Please tell the
NY Times what your think of
paying $50 a year to read their op-ed opinions.
Emphasize why this is a bad idea that will only hurt the Times. If you like the Times online edition and read it regularly, say so.
tselect@nytimes.com is their email address for questions pertaining to their new subscription-fee online service, which goes into effect tomorrow.
The email I wrote to them is below the fold.
Dear Times Editors:
I can't believe you're going to put your op-ed columnists behind a subscription-only firewall. Do you honestly believe people will pay $50 to read your opinions? Nobody pays me $50 for my opinions, and I won't pay that for anyone else's.
I will miss reading Krugman and Rich on the web. I no longer kill trees when I read newspapers, but rely entirely on the web for my daily news fix, so their articles will no longer be accessible to me -- at least until this policy fails abjectly, and the Times returns to its senses.
As an internet reader, I view all your advertising, as I would if I read a print copy of the Times. But your cost to deliver that advertising to me is miniscule compared to the cost of printing and distributing dead trees. We both know print subscription prices barely cover the cost of paper, let alone distribution. So why pretend that internet users are getting something for "free" that print subscribers have not always gotten?
All Times readers pay with their attention, a most valuable commodity for which all news sources compete vigorously. Advertisers bear the actual costs in every news medium. To charge internet readers to view that advertising is a scam. It won't work, and the Times readership will decline -- especially and crucially, among the cognoscenti who have moved beyond print media, and now orient themselves using internet sources for their daily news. That can only hurt the Times increasingly, as more and more of the educated public makes that shift.

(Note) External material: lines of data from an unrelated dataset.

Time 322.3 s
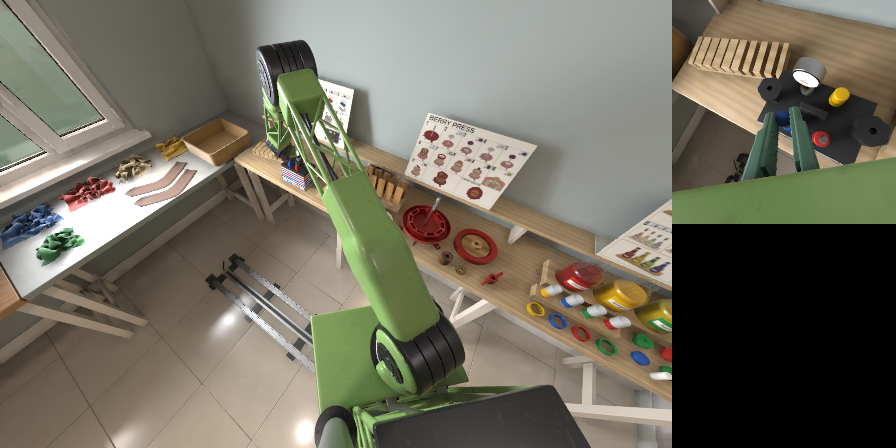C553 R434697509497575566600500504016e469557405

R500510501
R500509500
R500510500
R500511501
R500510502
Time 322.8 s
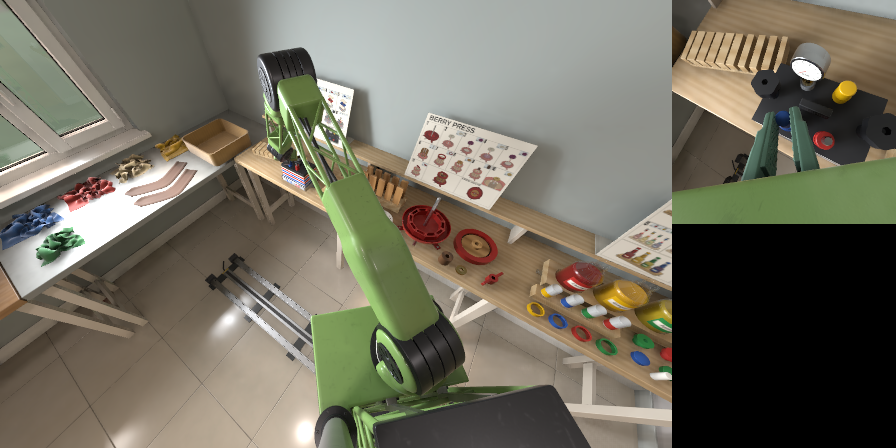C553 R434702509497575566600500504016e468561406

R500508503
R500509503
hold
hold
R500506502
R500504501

It will also weaken the content and influence of the Times' op-ed pieces, by disrupting the back-and-forth between print columnists and online bloggers which has lately emerged as the very lifeblood of commentary.
I have long applauded the Times for its excellent online edition, and its enlightened policy of subscription-free access. It's one reason I never read the Wall Street Journal! Subscription-free is the only way to go in this day and age, if you want to be taken seriously. Please return to your senses soon.